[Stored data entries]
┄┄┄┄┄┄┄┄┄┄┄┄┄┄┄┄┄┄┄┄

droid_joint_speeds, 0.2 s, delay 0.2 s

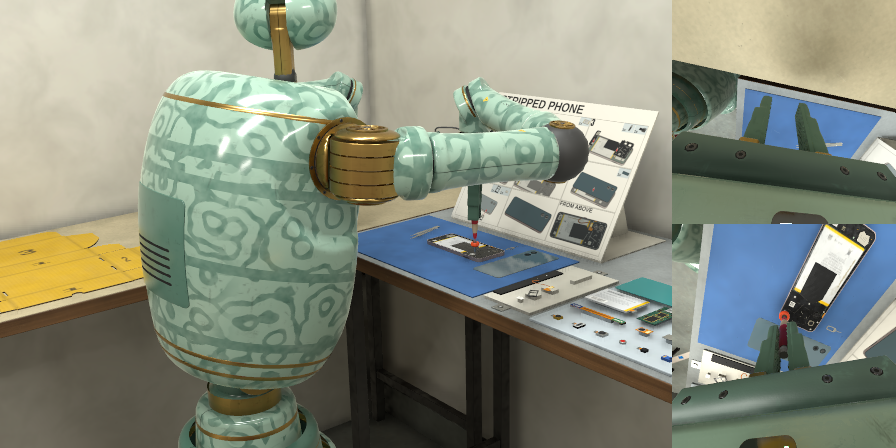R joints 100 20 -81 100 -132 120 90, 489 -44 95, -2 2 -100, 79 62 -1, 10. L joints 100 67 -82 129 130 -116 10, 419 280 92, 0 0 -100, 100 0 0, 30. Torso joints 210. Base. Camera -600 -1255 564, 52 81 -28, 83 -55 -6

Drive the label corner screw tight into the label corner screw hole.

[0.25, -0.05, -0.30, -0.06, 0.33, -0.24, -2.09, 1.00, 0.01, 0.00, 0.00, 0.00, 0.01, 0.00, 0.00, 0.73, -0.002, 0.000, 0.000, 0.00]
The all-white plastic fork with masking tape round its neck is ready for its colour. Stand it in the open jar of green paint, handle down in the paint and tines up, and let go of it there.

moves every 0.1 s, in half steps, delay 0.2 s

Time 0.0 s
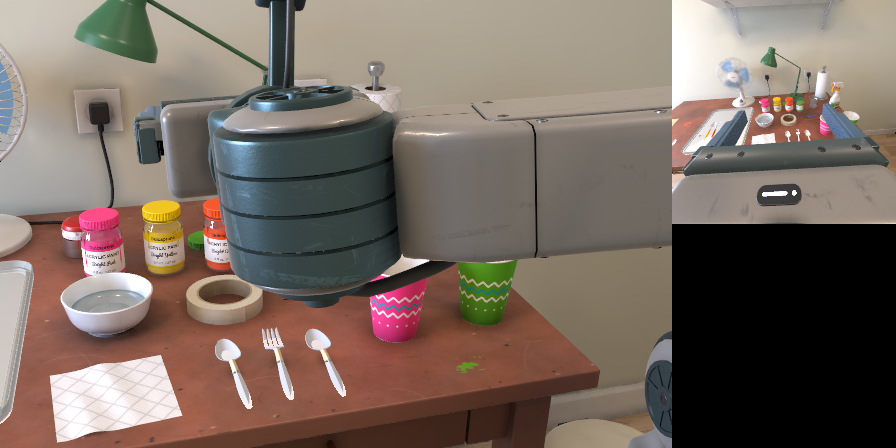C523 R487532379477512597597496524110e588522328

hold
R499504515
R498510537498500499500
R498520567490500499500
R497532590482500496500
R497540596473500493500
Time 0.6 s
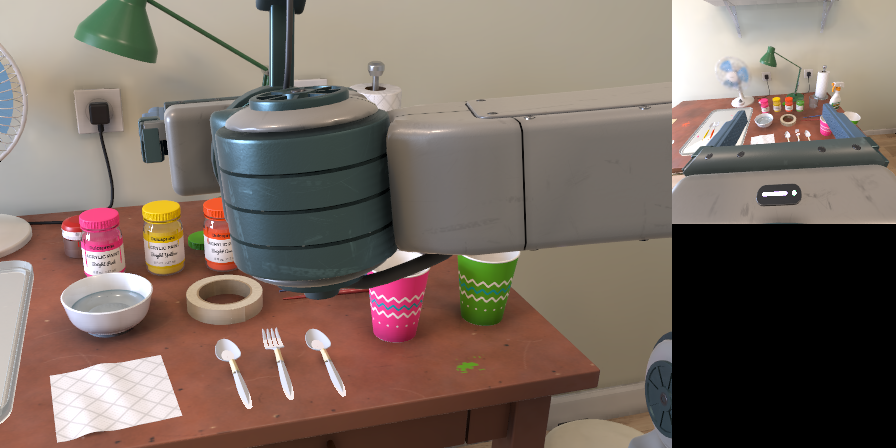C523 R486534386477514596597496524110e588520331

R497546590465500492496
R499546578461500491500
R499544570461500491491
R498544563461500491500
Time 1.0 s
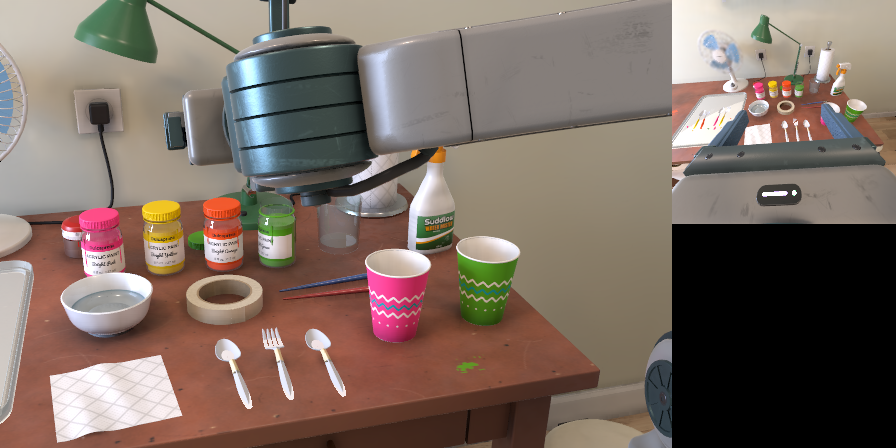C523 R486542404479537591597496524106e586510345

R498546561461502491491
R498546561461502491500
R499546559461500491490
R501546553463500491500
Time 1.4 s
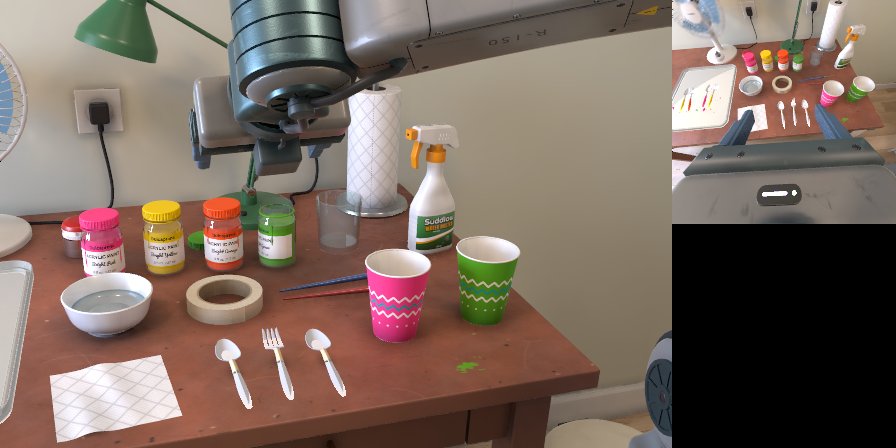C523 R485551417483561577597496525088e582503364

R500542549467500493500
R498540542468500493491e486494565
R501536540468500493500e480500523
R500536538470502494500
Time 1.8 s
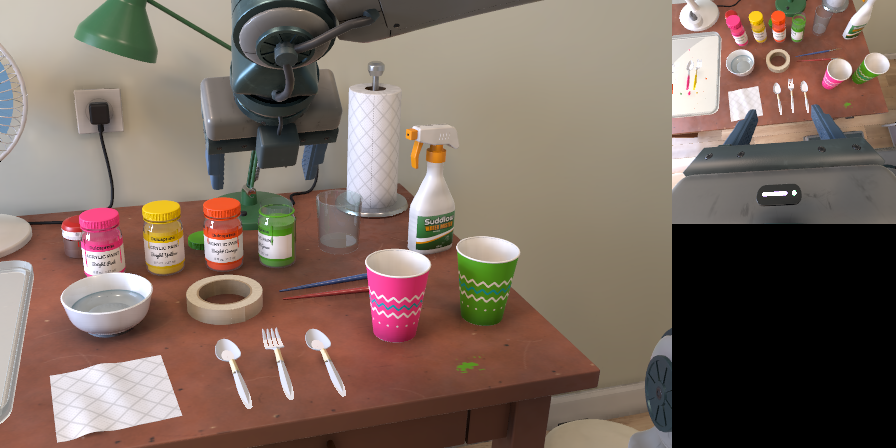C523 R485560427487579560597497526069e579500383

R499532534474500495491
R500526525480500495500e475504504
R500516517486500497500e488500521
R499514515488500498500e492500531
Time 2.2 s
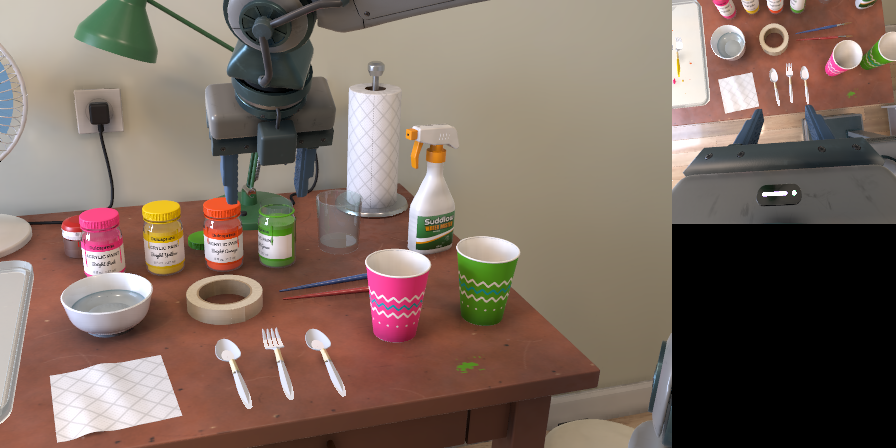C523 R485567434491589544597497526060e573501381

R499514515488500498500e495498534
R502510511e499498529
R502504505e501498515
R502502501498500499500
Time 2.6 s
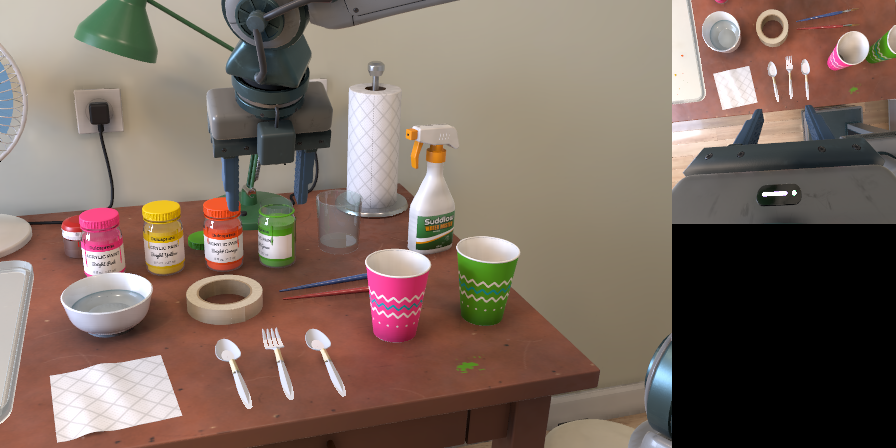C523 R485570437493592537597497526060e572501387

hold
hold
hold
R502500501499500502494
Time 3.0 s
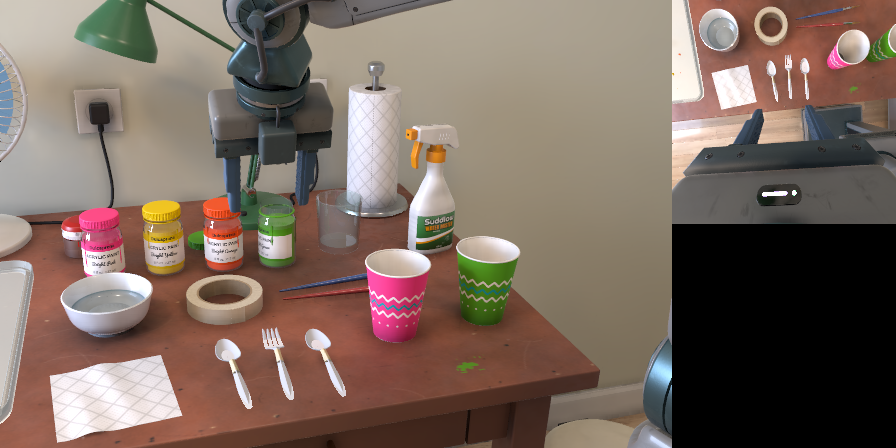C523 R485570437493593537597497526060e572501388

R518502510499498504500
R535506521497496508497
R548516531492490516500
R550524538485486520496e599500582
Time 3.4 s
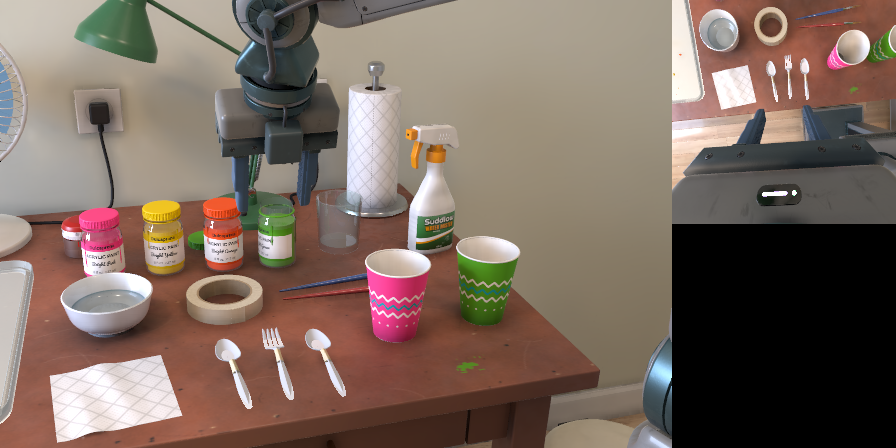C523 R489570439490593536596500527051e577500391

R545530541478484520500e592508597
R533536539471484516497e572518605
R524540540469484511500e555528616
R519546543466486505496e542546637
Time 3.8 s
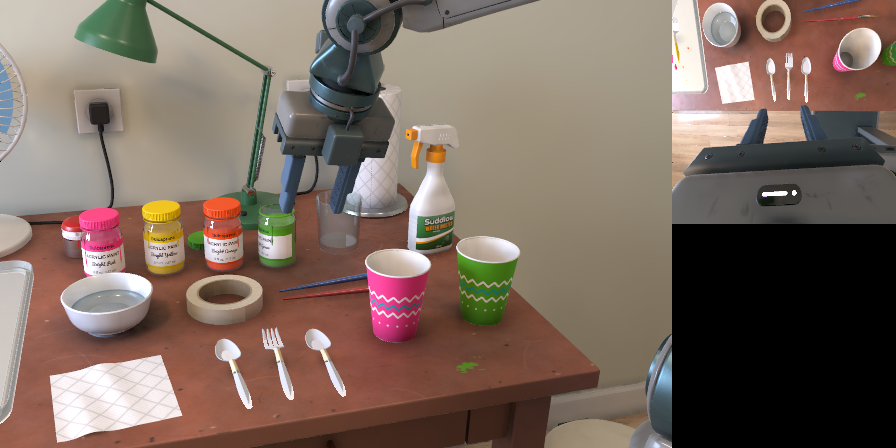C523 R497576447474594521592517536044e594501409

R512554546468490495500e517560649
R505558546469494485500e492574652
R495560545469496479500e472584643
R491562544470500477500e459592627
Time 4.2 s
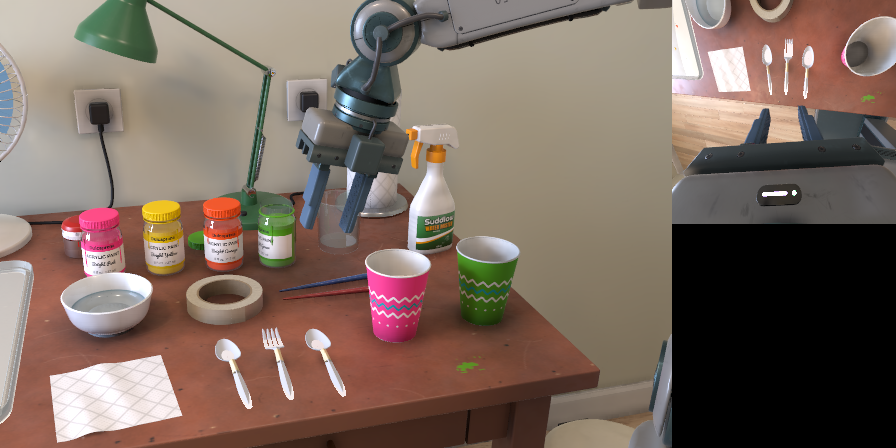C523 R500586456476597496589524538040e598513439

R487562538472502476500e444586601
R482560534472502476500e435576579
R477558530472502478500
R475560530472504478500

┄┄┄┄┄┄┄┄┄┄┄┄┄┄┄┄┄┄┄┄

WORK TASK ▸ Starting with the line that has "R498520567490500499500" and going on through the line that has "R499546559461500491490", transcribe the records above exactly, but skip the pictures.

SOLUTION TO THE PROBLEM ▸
R498520567490500499500
R497532590482500496500
R497540596473500493500
Time 0.6 s
C523 R486534386477514596597496524110e588520331

R497546590465500492496
R499546578461500491500
R499544570461500491491
R498544563461500491500
Time 1.0 s
C523 R486542404479537591597496524106e586510345

R498546561461502491491
R498546561461502491500
R499546559461500491490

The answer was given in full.